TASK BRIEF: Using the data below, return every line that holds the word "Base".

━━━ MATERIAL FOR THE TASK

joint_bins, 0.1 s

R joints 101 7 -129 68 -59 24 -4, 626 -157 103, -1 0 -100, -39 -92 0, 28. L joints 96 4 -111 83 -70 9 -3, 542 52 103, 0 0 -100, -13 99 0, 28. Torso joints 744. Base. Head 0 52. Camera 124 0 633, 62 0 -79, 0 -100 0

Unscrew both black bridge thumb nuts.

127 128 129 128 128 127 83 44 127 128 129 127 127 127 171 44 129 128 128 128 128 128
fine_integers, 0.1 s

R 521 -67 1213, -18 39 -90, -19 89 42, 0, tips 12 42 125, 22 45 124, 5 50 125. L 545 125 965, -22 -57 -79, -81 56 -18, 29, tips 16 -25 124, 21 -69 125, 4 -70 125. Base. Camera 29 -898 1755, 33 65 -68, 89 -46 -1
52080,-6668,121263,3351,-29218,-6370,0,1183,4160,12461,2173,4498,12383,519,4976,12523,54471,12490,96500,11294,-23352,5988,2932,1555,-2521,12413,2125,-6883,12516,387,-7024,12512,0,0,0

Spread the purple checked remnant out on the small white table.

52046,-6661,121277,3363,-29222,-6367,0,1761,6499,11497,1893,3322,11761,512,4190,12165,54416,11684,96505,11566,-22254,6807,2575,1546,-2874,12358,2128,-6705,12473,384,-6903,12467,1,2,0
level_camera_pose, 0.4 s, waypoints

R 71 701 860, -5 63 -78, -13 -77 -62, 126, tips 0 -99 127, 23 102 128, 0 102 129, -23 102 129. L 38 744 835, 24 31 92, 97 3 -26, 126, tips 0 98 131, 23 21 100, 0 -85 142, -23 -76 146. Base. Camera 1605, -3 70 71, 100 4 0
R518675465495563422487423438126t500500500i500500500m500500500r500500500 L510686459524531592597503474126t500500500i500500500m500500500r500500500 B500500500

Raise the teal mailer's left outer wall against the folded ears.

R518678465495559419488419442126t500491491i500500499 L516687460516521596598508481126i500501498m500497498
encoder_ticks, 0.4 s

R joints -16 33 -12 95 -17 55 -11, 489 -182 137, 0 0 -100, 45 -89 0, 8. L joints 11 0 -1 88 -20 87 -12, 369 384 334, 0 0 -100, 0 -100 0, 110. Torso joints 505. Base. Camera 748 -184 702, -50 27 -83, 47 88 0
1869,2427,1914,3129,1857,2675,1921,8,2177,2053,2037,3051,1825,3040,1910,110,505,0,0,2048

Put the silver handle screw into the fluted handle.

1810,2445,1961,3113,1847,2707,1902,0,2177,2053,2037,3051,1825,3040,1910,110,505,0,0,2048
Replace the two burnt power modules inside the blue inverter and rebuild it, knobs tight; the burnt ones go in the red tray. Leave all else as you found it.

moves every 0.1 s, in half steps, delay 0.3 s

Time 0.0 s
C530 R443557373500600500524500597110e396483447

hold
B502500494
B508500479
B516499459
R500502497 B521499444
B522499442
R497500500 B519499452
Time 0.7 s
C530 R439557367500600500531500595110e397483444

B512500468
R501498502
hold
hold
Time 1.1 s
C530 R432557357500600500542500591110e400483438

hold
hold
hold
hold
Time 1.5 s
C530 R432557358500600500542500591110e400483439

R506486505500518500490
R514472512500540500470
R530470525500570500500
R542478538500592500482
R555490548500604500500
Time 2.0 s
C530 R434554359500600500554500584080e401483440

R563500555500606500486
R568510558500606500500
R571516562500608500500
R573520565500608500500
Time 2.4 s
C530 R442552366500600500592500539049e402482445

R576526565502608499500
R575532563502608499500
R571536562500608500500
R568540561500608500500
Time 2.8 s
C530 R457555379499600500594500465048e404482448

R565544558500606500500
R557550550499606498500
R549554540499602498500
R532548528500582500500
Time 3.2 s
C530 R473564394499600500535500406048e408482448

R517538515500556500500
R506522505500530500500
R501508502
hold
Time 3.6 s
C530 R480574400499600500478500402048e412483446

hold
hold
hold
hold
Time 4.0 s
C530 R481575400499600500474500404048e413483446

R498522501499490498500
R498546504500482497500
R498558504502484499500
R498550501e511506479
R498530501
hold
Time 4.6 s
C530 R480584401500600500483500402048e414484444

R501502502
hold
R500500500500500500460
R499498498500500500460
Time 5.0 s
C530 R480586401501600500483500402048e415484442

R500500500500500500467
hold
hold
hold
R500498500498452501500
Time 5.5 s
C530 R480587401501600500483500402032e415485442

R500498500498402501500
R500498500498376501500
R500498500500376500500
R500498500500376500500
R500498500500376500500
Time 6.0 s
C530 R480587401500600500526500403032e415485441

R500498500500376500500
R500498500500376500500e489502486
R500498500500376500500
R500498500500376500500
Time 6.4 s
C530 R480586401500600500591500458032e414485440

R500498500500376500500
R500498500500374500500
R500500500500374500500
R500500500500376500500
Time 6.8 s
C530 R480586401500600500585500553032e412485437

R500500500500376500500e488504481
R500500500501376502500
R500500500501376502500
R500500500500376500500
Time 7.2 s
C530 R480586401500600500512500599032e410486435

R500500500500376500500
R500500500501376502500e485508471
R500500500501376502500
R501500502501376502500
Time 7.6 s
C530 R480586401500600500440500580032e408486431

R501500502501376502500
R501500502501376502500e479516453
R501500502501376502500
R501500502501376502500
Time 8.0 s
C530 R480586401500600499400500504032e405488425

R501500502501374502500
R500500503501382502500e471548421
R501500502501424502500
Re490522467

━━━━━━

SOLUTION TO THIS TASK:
R joints 101 7 -129 68 -59 24 -4, 626 -157 103, -1 0 -100, -39 -92 0, 28. L joints 96 4 -111 83 -70 9 -3, 542 52 103, 0 0 -100, -13 99 0, 28. Torso joints 744. Base. Head 0 52. Camera 124 0 633, 62 0 -79, 0 -100 0
R 521 -67 1213, -18 39 -90, -19 89 42, 0, tips 12 42 125, 22 45 124, 5 50 125. L 545 125 965, -22 -57 -79, -81 56 -18, 29, tips 16 -25 124, 21 -69 125, 4 -70 125. Base. Camera 29 -898 1755, 33 65 -68, 89 -46 -1
R 71 701 860, -5 63 -78, -13 -77 -62, 126, tips 0 -99 127, 23 102 128, 0 102 129, -23 102 129. L 38 744 835, 24 31 92, 97 3 -26, 126, tips 0 98 131, 23 21 100, 0 -85 142, -23 -76 146. Base. Camera 1605, -3 70 71, 100 4 0
R joints -16 33 -12 95 -17 55 -11, 489 -182 137, 0 0 -100, 45 -89 0, 8. L joints 11 0 -1 88 -20 87 -12, 369 384 334, 0 0 -100, 0 -100 0, 110. Torso joints 505. Base. Camera 748 -184 702, -50 27 -83, 47 88 0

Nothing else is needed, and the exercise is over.